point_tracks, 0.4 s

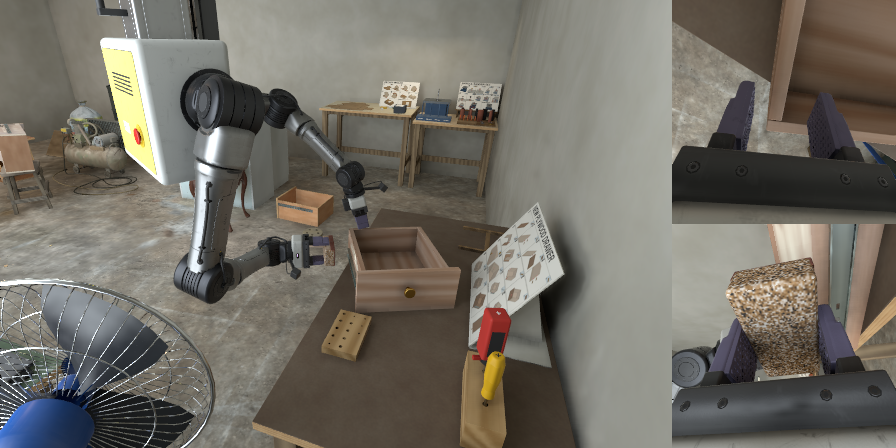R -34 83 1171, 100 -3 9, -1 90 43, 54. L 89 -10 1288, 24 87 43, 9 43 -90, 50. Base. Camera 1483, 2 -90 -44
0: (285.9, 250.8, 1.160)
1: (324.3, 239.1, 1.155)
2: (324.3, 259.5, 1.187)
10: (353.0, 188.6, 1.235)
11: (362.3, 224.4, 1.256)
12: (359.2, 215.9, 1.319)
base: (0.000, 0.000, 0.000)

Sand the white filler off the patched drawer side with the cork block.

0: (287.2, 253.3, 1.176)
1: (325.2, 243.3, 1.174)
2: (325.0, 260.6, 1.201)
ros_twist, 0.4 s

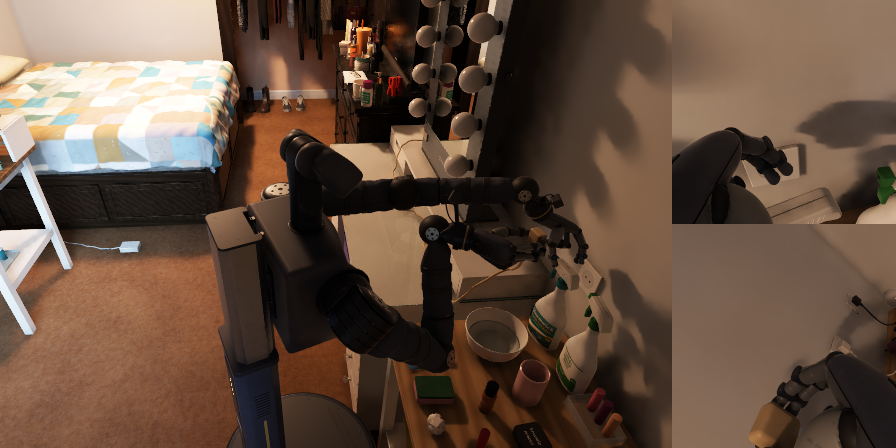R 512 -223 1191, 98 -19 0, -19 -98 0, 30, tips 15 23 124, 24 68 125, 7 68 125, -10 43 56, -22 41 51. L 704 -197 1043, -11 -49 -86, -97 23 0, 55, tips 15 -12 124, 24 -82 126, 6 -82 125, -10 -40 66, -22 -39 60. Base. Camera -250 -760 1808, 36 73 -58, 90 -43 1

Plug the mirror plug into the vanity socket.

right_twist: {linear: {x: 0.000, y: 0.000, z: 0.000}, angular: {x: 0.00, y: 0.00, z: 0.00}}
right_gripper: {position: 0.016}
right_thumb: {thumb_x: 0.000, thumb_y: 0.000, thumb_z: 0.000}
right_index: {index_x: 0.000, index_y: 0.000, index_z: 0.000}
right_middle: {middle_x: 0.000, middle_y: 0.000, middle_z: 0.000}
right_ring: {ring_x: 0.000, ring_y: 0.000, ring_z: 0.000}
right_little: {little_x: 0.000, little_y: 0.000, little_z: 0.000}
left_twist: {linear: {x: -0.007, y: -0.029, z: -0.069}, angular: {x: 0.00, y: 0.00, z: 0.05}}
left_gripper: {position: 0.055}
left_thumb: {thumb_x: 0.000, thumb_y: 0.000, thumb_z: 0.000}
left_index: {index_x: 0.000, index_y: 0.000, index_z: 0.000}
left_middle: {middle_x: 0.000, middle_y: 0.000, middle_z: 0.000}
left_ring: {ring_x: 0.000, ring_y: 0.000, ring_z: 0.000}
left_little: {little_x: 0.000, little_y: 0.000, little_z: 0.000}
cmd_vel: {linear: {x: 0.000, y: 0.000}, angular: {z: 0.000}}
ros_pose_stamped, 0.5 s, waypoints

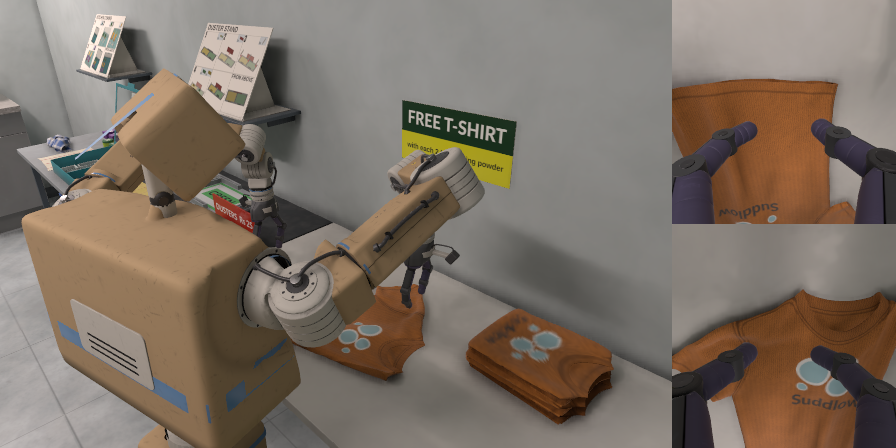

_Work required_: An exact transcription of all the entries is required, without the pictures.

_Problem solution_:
point_tracks, 0.4 s

R -34 83 1171, 100 -3 9, -1 90 43, 54. L 89 -10 1288, 24 87 43, 9 43 -90, 50. Base. Camera 1483, 2 -90 -44
0: (285.9, 250.8, 1.160)
1: (324.3, 239.1, 1.155)
2: (324.3, 259.5, 1.187)
10: (353.0, 188.6, 1.235)
11: (362.3, 224.4, 1.256)
12: (359.2, 215.9, 1.319)
base: (0.000, 0.000, 0.000)

Sand the white filler off the patched drawer side with the cork block.

0: (287.2, 253.3, 1.176)
1: (325.2, 243.3, 1.174)
2: (325.0, 260.6, 1.201)
ros_twist, 0.4 s

R 512 -223 1191, 98 -19 0, -19 -98 0, 30, tips 15 23 124, 24 68 125, 7 68 125, -10 43 56, -22 41 51. L 704 -197 1043, -11 -49 -86, -97 23 0, 55, tips 15 -12 124, 24 -82 126, 6 -82 125, -10 -40 66, -22 -39 60. Base. Camera -250 -760 1808, 36 73 -58, 90 -43 1

Plug the mirror plug into the vanity socket.

right_twist: {linear: {x: 0.000, y: 0.000, z: 0.000}, angular: {x: 0.00, y: 0.00, z: 0.00}}
right_gripper: {position: 0.016}
right_thumb: {thumb_x: 0.000, thumb_y: 0.000, thumb_z: 0.000}
right_index: {index_x: 0.000, index_y: 0.000, index_z: 0.000}
right_middle: {middle_x: 0.000, middle_y: 0.000, middle_z: 0.000}
right_ring: {ring_x: 0.000, ring_y: 0.000, ring_z: 0.000}
right_little: {little_x: 0.000, little_y: 0.000, little_z: 0.000}
left_twist: {linear: {x: -0.007, y: -0.029, z: -0.069}, angular: {x: 0.00, y: 0.00, z: 0.05}}
left_gripper: {position: 0.055}
left_thumb: {thumb_x: 0.000, thumb_y: 0.000, thumb_z: 0.000}
left_index: {index_x: 0.000, index_y: 0.000, index_z: 0.000}
left_middle: {middle_x: 0.000, middle_y: 0.000, middle_z: 0.000}
left_ring: {ring_x: 0.000, ring_y: 0.000, ring_z: 0.000}
left_little: {little_x: 0.000, little_y: 0.000, little_z: 0.000}
cmd_vel: {linear: {x: 0.000, y: 0.000}, angular: {z: 0.000}}
ros_pose_stamped, 0.5 s, waypoints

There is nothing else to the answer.